By Jiaolong and Guyi

This article explores performance practices in the logging process through several technical points. Performance in the field of computers often follows the iceberg principle, where what is visible and what programmers perceive is only a small part, while a significant amount of details remains hidden beneath the surface.

Preface

The process of logging in a program involves writing the necessary content to a disk file. It can be compared to the logistics process, where goods are transported to their destination through a transportation system. However, in this logistics system, we usually don't have to handle the entire process of packaging, loading, transportation, and unloading. Instead, we can rely on professional logistics companies. Similarly, in the scenario of logging that we are going to discuss, the log content is the goods to be transported, the log framework is the logistics company, and the destination is the file on the disk (or other log collection server). In the Java language system, log frameworks such as log4j, logback, and jul (Java Util Logging) were developed early on to handle logging details for us. Programmers only need to use the Logger utility class to efficiently record business logs, as shown in the following code:

Logger logger = LogFactory.getLogger("PoweredByEDAS");

String product = "EDAS";
logger.info("This is powered by product: " + product);

This article aims to illustrate performance practices in the logging process through several technical points. Performance in the field of computers often follows the iceberg law, where what we see and what programmers perceive is only a small part, as many details are hidden beneath the surface. Referencing the figure below:

1

The figure above illustrates that when a programmer generates log content in the business code using logger.info, the log is sent to its destination: the disk. However, before being flushed to the disk, the log content goes through various layers of processing, including the log framework, JVM, and Linux file system. This can be compared to transferring goods at multiple stop stations along the way. The entire transportation system, consisting of vehicles, drivers, and roads, represents the "log channel" in the figure. This figure also provides us with ideas for systematic optimization, including avoiding channel congestion, reducing visible service overhead, and minimizing invisible system overhead.

Avoid Channel Congestion

In the transportation system, there are two main ways to avoid channel congestion:

1) Try to control the transportation flow.

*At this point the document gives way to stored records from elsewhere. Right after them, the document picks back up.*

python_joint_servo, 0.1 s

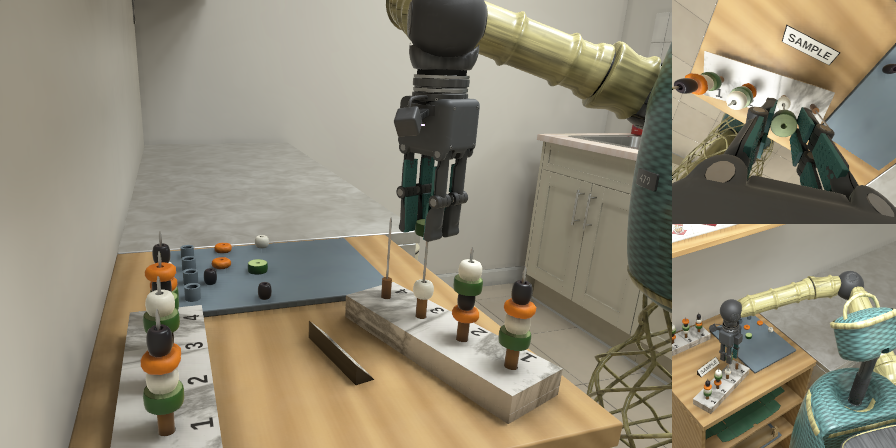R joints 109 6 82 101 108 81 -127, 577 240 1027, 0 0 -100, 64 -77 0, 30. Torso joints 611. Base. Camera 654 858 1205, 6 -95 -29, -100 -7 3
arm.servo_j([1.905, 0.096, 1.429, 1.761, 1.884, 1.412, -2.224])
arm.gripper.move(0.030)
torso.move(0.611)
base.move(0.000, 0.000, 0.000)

2) Optimize the entire transportation system (such as by building more roads, and adding more information technology).

In the context of log output, programmers have control over the content of business logs and the configuration of log policies. However, a significant portion of system capabilities depends on the performance of the underlying infrastructure. As programmers, we should focus on optimizing what we can control and decouple what we cannot control. This is the main idea of this chapter.

Reduce Business Output Content

It is evident that larger log content places greater pressure on the entire system. To quantify this difference, we conducted the following test comparison:

• In the first group, we wrote logs of varying sizes to memory.

• In the second group, we wrote logs of varying sizes to disk files.

We use the CountingNoOp Appender in Log4j for writing logs to memory. This appender counts only the output logs during the actual log output process. To some extent, this testing method can measure the processing efficiency of a simple log framework.

<Appenders>
  <CountingNoOp name="NoOp">
  </CountingNoOp>
</Appenders>

From the test results presented in the following figure, we can see that even when the logs are not flushed, the throughput that is written decreases significantly as the size of the content gets larger.

2

In the test of the other group, we wrote different log sizes into disk files and made similar comparisons. From the experimental results, we can draw two simple conclusions:

  1. Compared to the throughput written to memory, the gap between the two throughputs increases as the log content becomes larger.
  2. In the disk scenario, as the quantity of output content increases, a noticeable downward trend can be observed, although it gradually levels off as the content continues to increase.

The specific results are shown in the following figure:

3

The data in the line chart was obtained at a speed of approximately 400 MB/s provided by an I/O device. When the I/O is not fully utilized, increasing the written content can still enhance the overall writing volume. However, once the device bottleneck is reached, further writing will lead to stacked written content.

Both sets of data lead us to the same conclusion: larger log text content results in longer processing time. Let's return to the transportation scenario in our daily lives. If the goods to be transported are exceptionally large, the transportation speed will be slower. Therefore, we need trucks with more space and stronger power. However, carrying heavy loads poses risks such as power imbalance and tire bursts. To improve transportation efficiency and safety, we should attempt to avoid transporting oversized cargo. Similarly, in the log scenario, large logs will also have varying degrees of impact on system resources such as CPU, memory, and I/O.

Reduce System Output

Compress Logger Output

When obtaining a Logger for log output, most programmers directly use the Class object to obtain it. See the following code snippet:

package com.alibabacloud.edas.demo;

public class PoweredByEdas {
  private static Logger logger = LogFactory.getLogger(
        ProweredByEdas.class);

    public void execute() {
        String product = "EDAS"; 
        logger.info("Prowered by " + product);
    }
}

During log output, if the logger is Class, the default output is its corresponding FQCN, namely: com.alibabacloud.edas.demo.PoweredByEdas.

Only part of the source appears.